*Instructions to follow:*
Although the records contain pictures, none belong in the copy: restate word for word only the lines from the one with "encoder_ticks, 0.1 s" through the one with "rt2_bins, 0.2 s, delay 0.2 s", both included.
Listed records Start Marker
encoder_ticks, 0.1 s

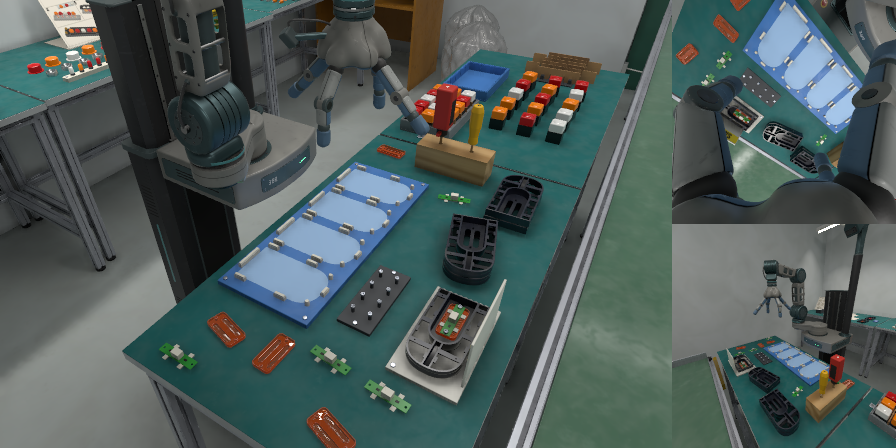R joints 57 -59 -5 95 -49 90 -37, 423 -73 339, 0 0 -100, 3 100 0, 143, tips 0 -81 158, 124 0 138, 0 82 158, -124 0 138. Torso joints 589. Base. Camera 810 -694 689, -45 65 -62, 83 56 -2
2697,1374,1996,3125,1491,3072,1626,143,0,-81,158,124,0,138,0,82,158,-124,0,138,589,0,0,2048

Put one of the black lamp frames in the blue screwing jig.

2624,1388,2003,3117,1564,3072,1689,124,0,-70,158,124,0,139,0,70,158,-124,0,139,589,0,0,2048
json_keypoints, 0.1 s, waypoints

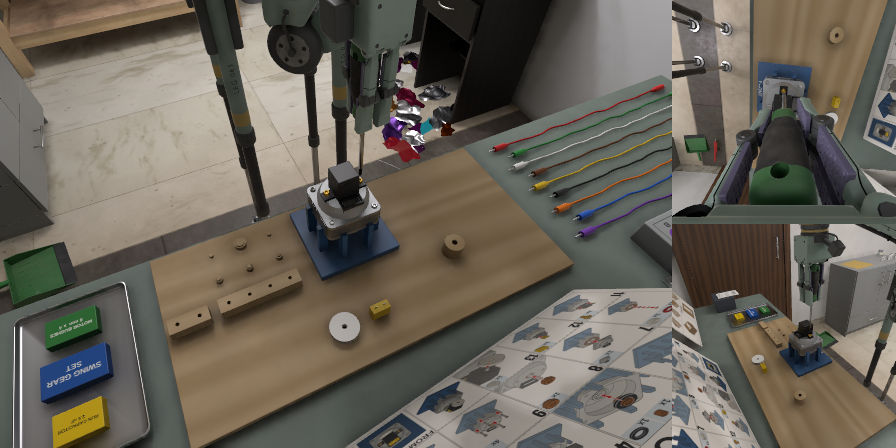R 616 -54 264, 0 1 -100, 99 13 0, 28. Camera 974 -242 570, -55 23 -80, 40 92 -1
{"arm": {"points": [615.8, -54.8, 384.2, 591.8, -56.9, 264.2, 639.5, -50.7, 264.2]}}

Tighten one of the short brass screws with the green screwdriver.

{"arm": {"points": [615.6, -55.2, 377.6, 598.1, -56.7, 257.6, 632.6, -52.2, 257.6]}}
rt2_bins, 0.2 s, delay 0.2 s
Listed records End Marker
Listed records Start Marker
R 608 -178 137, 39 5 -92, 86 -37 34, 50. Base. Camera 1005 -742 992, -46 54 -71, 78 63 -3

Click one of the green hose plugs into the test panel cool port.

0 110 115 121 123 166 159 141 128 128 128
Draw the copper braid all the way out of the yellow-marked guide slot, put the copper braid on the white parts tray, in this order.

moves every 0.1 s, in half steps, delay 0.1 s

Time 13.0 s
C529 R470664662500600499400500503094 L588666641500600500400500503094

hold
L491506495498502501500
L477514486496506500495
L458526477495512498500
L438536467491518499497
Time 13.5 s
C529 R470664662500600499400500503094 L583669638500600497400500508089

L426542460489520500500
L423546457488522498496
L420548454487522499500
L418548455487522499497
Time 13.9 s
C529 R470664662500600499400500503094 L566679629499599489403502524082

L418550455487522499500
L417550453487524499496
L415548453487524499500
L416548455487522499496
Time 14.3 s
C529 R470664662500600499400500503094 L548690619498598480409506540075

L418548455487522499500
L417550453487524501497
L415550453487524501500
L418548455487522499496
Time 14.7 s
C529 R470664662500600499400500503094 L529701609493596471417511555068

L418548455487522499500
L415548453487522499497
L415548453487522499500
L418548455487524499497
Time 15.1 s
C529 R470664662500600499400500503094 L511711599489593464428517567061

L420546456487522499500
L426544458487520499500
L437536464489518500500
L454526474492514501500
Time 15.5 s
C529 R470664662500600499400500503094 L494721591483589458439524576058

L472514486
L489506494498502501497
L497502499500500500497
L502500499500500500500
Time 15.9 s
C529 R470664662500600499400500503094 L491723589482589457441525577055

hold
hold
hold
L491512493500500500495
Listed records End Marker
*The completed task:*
encoder_ticks, 0.1 s

R joints 57 -59 -5 95 -49 90 -37, 423 -73 339, 0 0 -100, 3 100 0, 143, tips 0 -81 158, 124 0 138, 0 82 158, -124 0 138. Torso joints 589. Base. Camera 810 -694 689, -45 65 -62, 83 56 -2
2697,1374,1996,3125,1491,3072,1626,143,0,-81,158,124,0,138,0,82,158,-124,0,138,589,0,0,2048

Put one of the black lamp frames in the blue screwing jig.

2624,1388,2003,3117,1564,3072,1689,124,0,-70,158,124,0,139,0,70,158,-124,0,139,589,0,0,2048
json_keypoints, 0.1 s, waypoints

R 616 -54 264, 0 1 -100, 99 13 0, 28. Camera 974 -242 570, -55 23 -80, 40 92 -1
{"arm": {"points": [615.8, -54.8, 384.2, 591.8, -56.9, 264.2, 639.5, -50.7, 264.2]}}

Tighten one of the short brass screws with the green screwdriver.

{"arm": {"points": [615.6, -55.2, 377.6, 598.1, -56.7, 257.6, 632.6, -52.2, 257.6]}}
rt2_bins, 0.2 s, delay 0.2 s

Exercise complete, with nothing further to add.